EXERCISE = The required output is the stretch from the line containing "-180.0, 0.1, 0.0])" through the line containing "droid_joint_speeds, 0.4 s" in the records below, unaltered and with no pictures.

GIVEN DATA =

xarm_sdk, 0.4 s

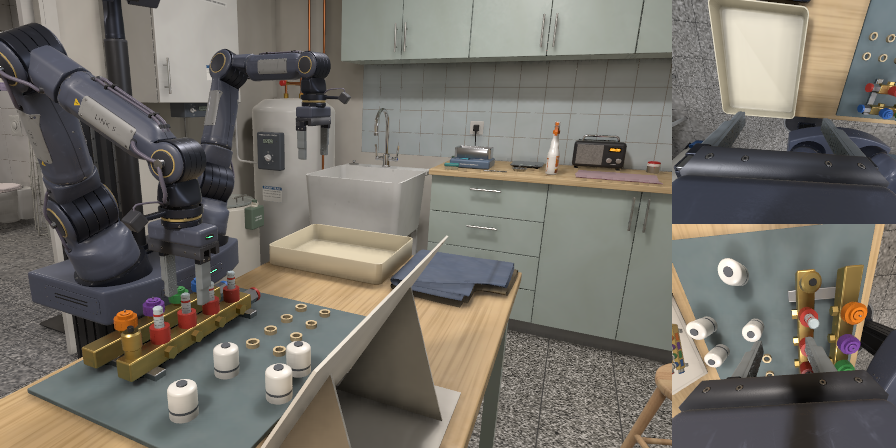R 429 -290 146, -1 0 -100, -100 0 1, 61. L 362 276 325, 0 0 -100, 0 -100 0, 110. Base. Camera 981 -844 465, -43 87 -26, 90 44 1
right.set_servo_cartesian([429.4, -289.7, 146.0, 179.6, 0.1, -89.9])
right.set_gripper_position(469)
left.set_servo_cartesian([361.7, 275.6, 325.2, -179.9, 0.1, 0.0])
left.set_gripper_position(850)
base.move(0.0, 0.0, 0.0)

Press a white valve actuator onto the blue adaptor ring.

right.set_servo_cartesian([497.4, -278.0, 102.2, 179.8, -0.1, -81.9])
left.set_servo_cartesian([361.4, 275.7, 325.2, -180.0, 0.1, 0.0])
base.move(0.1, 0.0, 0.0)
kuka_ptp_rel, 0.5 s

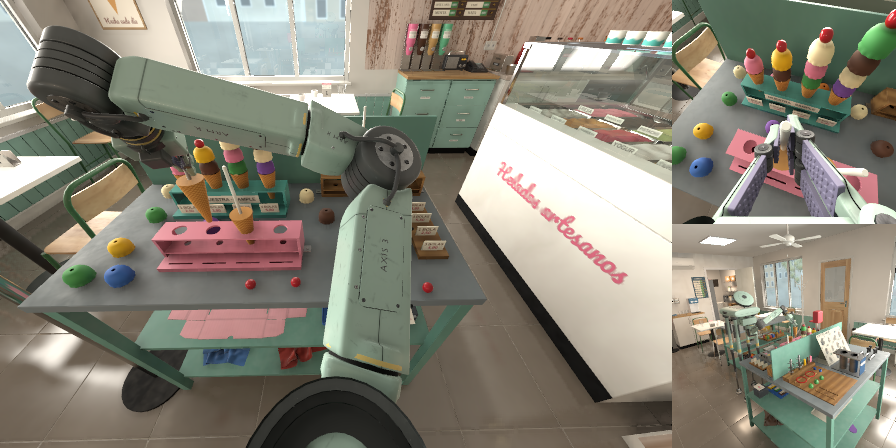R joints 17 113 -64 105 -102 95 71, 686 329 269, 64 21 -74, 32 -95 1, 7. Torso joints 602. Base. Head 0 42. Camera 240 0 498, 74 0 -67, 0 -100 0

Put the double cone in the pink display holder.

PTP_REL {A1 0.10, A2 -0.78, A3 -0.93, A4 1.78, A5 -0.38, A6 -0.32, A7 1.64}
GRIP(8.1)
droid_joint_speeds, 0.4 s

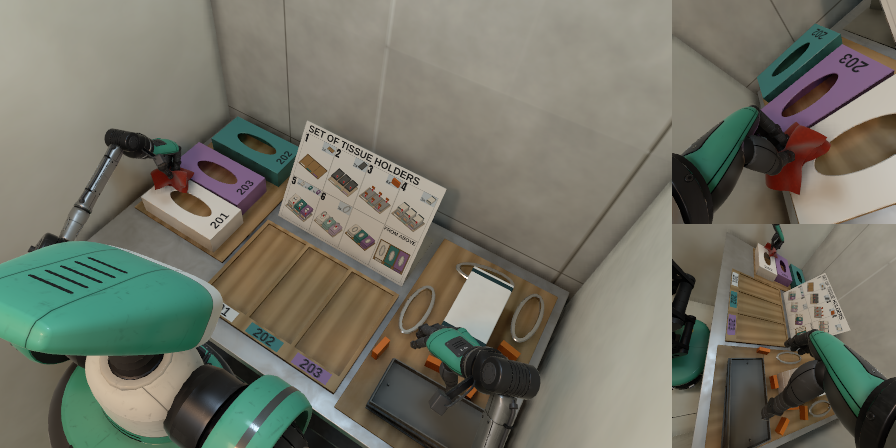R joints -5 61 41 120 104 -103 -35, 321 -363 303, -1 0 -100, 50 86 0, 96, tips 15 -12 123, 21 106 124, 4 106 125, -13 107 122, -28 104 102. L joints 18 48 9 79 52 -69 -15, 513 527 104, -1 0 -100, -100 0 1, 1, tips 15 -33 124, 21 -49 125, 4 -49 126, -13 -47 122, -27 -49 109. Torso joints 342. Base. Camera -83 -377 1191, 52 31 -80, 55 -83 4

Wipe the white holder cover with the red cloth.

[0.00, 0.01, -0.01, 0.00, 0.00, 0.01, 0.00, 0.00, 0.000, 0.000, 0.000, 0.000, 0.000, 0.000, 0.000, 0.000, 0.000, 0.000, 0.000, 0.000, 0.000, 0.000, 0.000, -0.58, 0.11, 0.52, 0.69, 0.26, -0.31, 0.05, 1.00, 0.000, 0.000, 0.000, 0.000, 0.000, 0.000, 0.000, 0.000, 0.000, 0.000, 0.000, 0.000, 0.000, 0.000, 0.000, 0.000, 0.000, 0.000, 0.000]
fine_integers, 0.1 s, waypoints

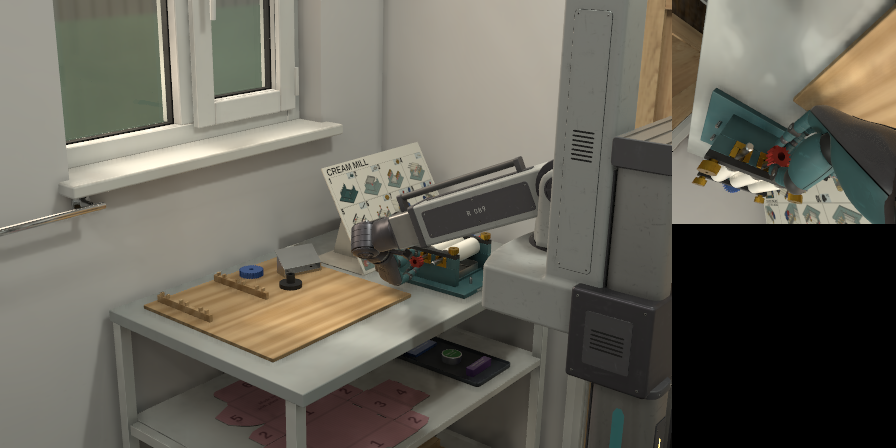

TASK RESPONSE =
left.set_servo_cartesian([361.4, 275.7, 325.2, -180.0, 0.1, 0.0])
base.move(0.1, 0.0, 0.0)
kuka_ptp_rel, 0.5 s

R joints 17 113 -64 105 -102 95 71, 686 329 269, 64 21 -74, 32 -95 1, 7. Torso joints 602. Base. Head 0 42. Camera 240 0 498, 74 0 -67, 0 -100 0

Put the double cone in the pink display holder.

PTP_REL {A1 0.10, A2 -0.78, A3 -0.93, A4 1.78, A5 -0.38, A6 -0.32, A7 1.64}
GRIP(8.1)
droid_joint_speeds, 0.4 s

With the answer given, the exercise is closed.